China's centrally-administered state-owned enterprises (SOEs) reported net profits of 831.79 billion yuan (131.4 billion U.S. dollars) during the first 11 months of 2011, up 3.6 percent year-on-year, the country's SOEs regulator said Monday.
The growth rate was sharply down from the 50.1-percent increase recorded during the corresponding period of 2010. Only 69.5 percent of centrally administered SOEs posted year-on-year profit increases during the first 11 months of the year, said Wang Yong, director of the State-owned Assets Supervision and Administration Commission.
Revenues of centrally administered SOEs climbed 22.6 percent year-on-year to reach 18.4 trillion yuan during the Jan.-Nov. period, a growth rate slower than the 34.7-percent surge reported during the same period last year, Wang said.
Despite growth rate declines, the companies handed in 1.52 trillion yuan of taxes from January to November, an increase of 24.8 percent from one year earlier, he added.
Rising labor and raw material costs, tightened credit supply and feeble recoveries in major economies resulted in the slower growth rates for the companies' revenues and profits, said Liu Cheng, professor with the University of Science and Technology Beijing.

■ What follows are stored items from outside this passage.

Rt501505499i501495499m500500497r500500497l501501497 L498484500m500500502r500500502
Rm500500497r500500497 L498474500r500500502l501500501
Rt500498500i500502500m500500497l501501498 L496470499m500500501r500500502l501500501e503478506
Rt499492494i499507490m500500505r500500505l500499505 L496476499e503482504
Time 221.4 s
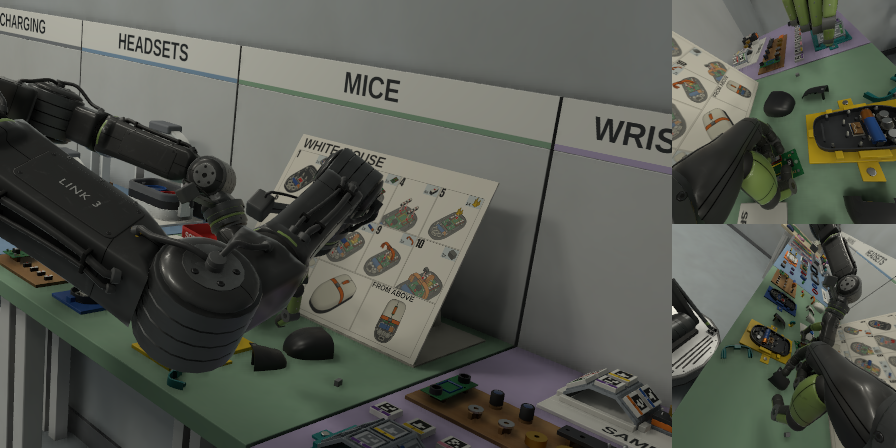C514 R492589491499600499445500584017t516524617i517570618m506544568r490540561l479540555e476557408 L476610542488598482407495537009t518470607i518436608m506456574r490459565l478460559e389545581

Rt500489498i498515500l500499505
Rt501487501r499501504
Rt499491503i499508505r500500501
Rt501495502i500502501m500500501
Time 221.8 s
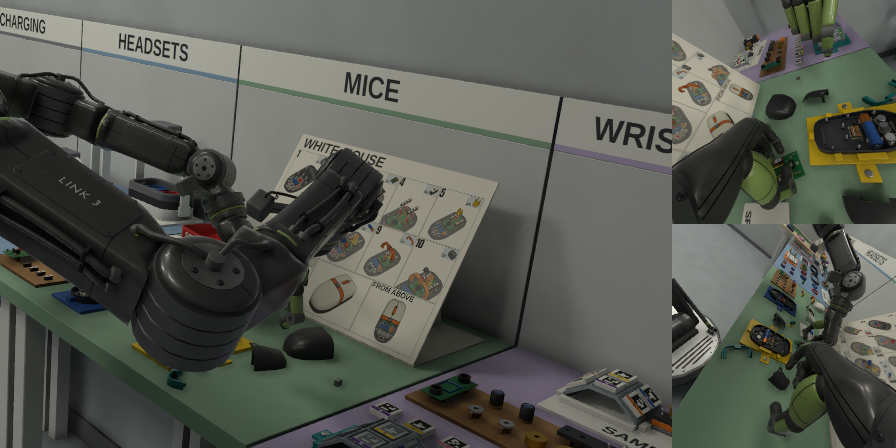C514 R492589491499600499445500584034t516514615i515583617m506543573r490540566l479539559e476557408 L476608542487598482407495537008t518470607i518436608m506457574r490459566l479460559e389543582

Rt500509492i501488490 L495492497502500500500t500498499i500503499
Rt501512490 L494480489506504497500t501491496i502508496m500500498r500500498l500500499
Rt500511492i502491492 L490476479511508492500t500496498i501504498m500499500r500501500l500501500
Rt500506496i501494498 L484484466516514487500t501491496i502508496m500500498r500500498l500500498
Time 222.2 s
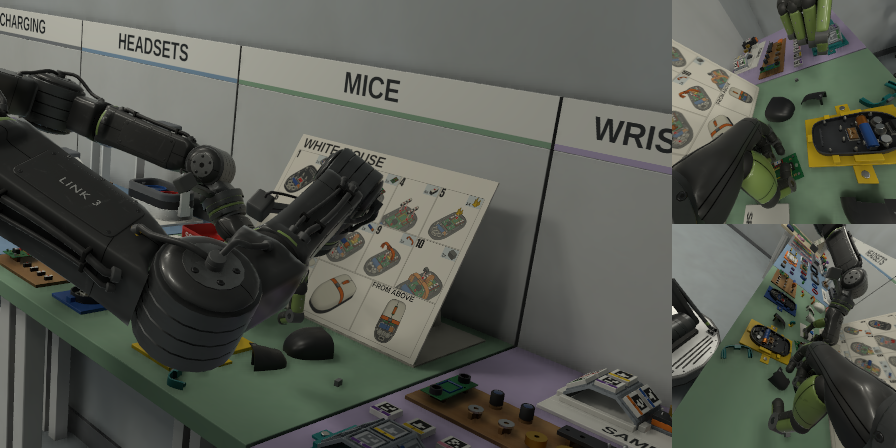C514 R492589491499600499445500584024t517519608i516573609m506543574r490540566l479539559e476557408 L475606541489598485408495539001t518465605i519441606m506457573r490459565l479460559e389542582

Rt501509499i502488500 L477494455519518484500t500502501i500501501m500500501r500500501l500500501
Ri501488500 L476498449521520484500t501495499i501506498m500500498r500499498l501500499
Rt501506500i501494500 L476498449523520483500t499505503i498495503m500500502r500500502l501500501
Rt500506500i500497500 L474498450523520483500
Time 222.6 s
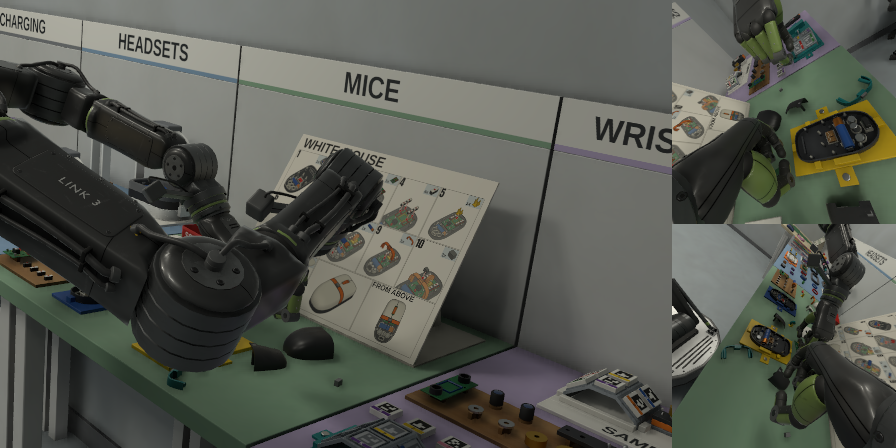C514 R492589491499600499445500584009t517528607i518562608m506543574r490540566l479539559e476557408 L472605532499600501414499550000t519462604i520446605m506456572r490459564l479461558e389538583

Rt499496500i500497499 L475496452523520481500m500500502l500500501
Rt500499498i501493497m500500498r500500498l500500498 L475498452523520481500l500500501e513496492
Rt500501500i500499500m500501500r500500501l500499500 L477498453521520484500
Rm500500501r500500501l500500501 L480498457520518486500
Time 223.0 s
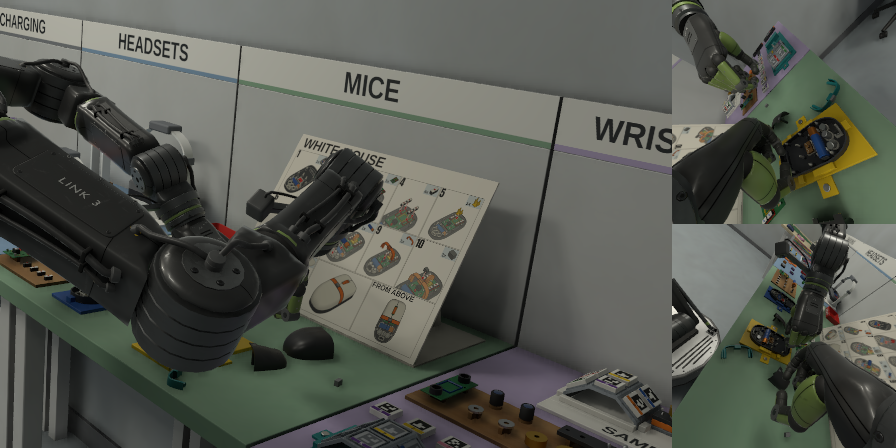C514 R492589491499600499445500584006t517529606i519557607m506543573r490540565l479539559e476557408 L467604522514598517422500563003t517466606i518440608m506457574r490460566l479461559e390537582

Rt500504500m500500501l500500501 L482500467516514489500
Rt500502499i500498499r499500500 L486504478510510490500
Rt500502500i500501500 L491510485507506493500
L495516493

"The results are in line with domestic and global economic conditions, and do not necessarily mean that the companies' entrepreneurial capabilities have deteriorated," he said.

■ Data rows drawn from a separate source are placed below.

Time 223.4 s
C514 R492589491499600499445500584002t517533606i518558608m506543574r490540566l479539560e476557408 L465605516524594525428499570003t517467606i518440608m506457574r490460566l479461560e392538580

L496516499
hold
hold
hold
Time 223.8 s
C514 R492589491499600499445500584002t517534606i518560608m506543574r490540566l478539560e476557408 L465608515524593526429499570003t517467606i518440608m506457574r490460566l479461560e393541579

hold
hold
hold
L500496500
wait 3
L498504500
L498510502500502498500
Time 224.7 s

Next year will be a tough one for the companies as the global economic slowdown caused by the Eurozone debt crisis and sluggish growth in the United States and Japan will likely curtail China's external demand, hamper Chinese exports as well as hinder growth in the country's ocean transportation industry, shipbuilding and overseas projects, Wang said.

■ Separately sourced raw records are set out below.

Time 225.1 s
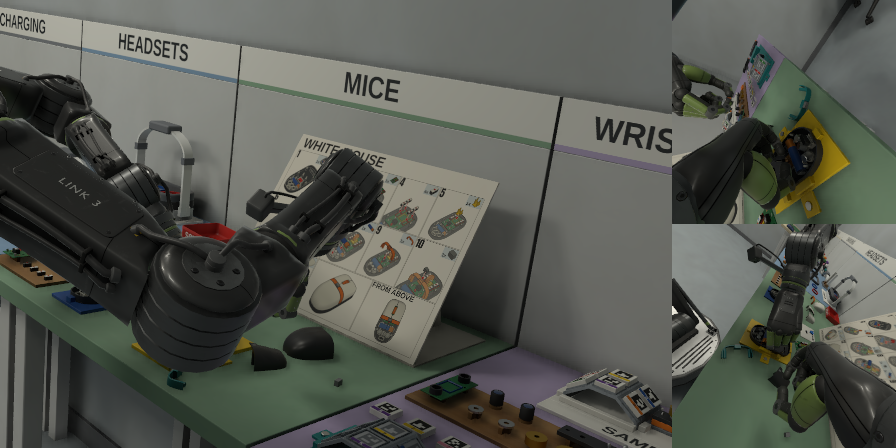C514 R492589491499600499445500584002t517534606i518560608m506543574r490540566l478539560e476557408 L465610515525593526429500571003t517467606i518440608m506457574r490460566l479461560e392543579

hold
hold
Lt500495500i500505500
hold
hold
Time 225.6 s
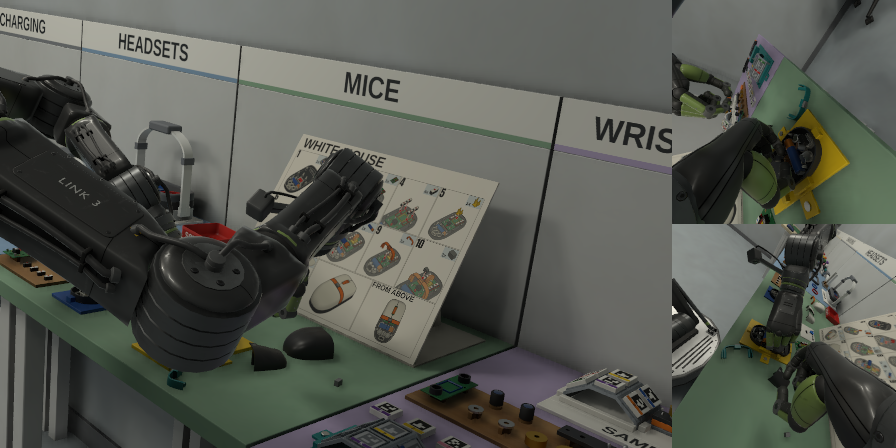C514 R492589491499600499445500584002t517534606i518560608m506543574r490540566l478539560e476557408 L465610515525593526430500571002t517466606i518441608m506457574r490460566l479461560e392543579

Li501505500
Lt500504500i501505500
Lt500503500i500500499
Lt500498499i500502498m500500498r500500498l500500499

Meanwhile, he warned of high commodity prices in 2012, partly because of a depreciating U.S. dollar, global excess liquidity and rampant speculation. "That will also weigh on the companies' profitability, especially those involved in manufacturing industries," Wang said.
Further, strengthened inflationary pressures and looming asset bubbles in emerging markets will create more room for upward movement of global commodity prices, he added.